Synergistic sodium storage in bismuth-loaded polycellular carbon spheres: high diffusion kinetics and stability†

Abstract

Bismuth (Bi), a promising alloy-type anode material for sodium-ion storage, has garnered significant interest due to its high theoretical capacity, environmental friendliness, and safety. However, during cycling, Bi undergoes substantial volume expansion, leading to fragmentation, which can cause short circuits and capacity degradation.
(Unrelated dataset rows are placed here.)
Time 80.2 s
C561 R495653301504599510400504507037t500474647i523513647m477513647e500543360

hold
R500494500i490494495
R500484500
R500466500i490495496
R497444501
In this study, we introduce a new method for synthesizing porous polycellular carbon spheres as a carbon framework and achieving bismuth loadings within the carbon structure. The carbon framework stabilizes the structure during cycling, while also dispersing the Bi metal within its pores. This effectively mitigates volume expansion and fragmentation of bismuth, and improves the reaction kinetics of the electrode. For sodium-ion half batteries, the electrode achieves a high discharge capacity (404.2 mA h g⁻¹ at 1 A g⁻¹) and stable cycling performance (reversible capacity of 389 mA h g⁻¹ after 1500 cycles at 1 A g⁻¹). Furthermore, capacity decay remains below 2% at current densities up to 5 A g⁻¹. This work offers a promising strategy for alloy-type materials and paves the way for future practical applications.